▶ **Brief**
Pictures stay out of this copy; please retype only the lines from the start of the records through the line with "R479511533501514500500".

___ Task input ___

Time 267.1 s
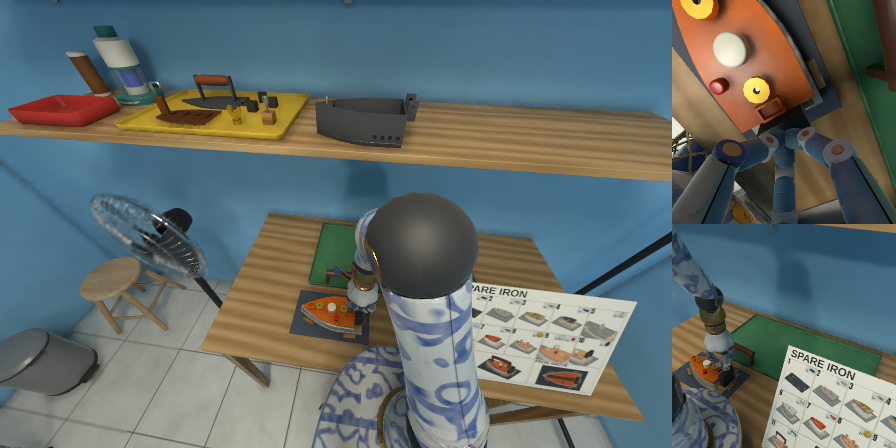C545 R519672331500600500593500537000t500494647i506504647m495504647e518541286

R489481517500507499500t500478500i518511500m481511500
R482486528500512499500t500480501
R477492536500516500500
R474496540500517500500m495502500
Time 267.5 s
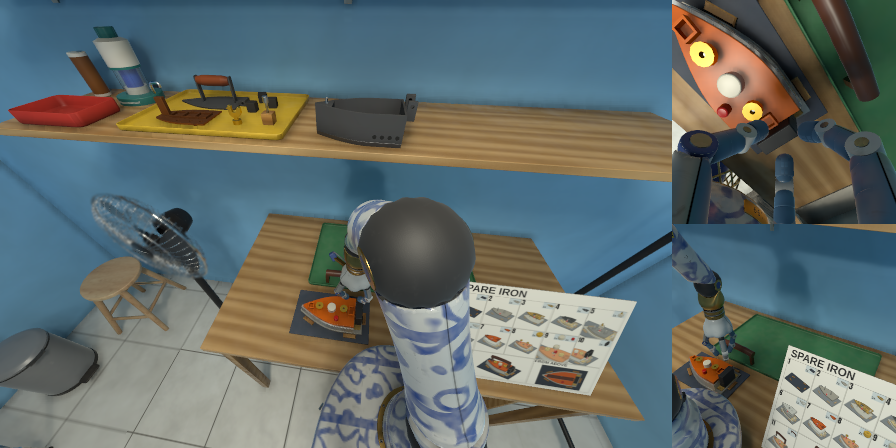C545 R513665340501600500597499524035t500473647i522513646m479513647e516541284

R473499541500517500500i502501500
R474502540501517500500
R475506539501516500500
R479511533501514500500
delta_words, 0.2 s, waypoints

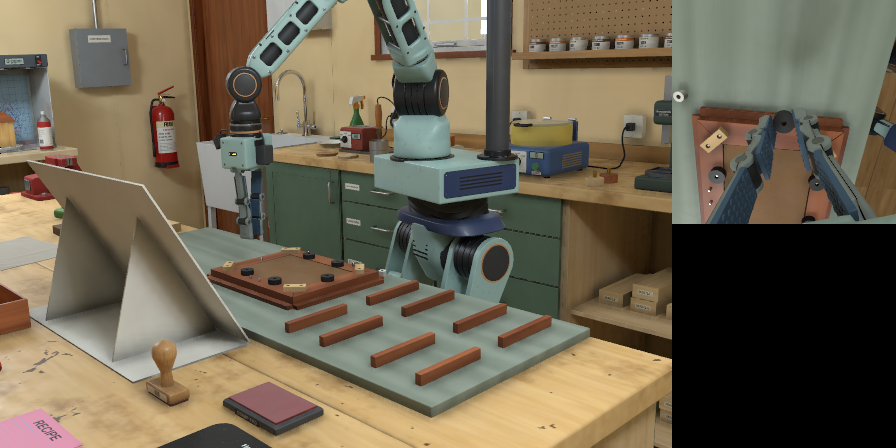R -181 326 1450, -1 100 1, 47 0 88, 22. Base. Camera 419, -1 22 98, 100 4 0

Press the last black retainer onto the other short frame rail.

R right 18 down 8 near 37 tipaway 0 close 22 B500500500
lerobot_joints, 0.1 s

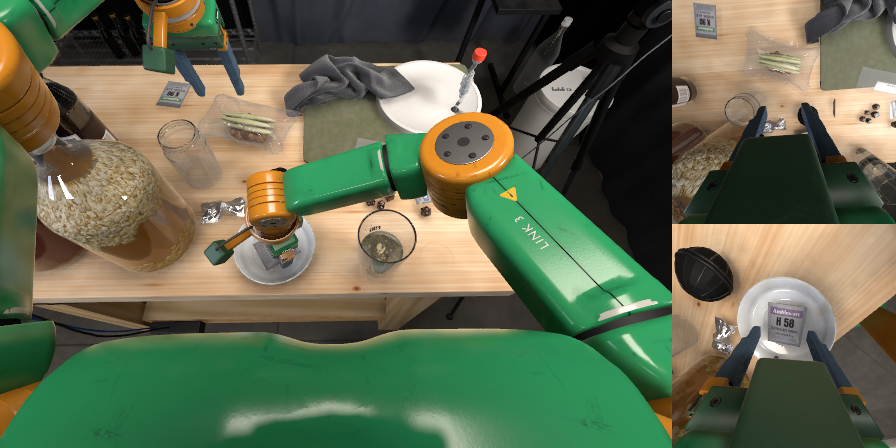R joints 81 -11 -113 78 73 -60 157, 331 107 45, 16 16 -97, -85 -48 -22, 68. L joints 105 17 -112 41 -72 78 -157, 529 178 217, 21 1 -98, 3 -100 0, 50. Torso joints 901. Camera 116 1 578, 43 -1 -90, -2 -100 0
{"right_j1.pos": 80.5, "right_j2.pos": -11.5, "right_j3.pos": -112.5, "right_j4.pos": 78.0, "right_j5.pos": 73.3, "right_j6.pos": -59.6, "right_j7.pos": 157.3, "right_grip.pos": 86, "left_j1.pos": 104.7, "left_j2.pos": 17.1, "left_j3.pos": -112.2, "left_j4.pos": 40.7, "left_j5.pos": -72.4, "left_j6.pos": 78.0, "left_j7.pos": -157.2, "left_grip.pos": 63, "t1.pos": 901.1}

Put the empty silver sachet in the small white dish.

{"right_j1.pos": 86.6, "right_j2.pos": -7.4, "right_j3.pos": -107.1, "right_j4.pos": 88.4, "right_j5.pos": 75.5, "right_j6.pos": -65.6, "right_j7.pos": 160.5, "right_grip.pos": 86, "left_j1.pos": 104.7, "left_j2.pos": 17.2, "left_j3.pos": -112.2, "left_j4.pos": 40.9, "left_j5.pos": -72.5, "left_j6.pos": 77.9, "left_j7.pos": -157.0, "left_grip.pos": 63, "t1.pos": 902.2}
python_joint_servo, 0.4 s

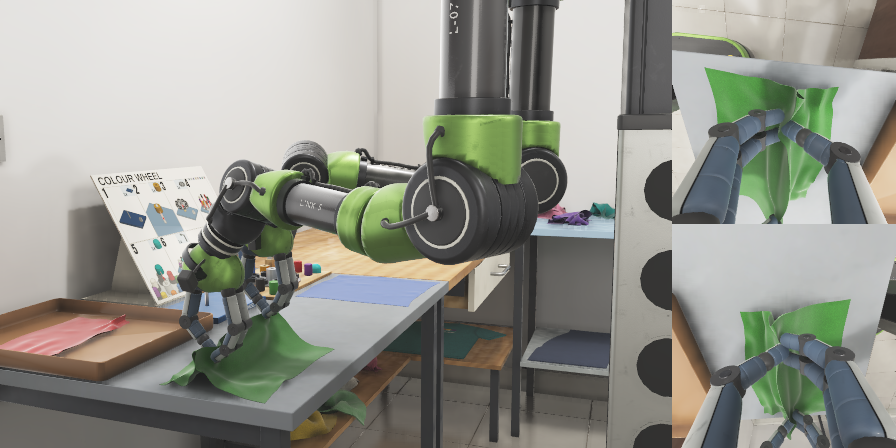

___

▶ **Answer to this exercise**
Time 267.1 s
C545 R519672331500600500593500537000t500494647i506504647m495504647e518541286

R489481517500507499500t500478500i518511500m481511500
R482486528500512499500t500480501
R477492536500516500500
R474496540500517500500m495502500
Time 267.5 s
C545 R513665340501600500597499524035t500473647i522513646m479513647e516541284

R473499541500517500500i502501500
R474502540501517500500
R475506539501516500500
R479511533501514500500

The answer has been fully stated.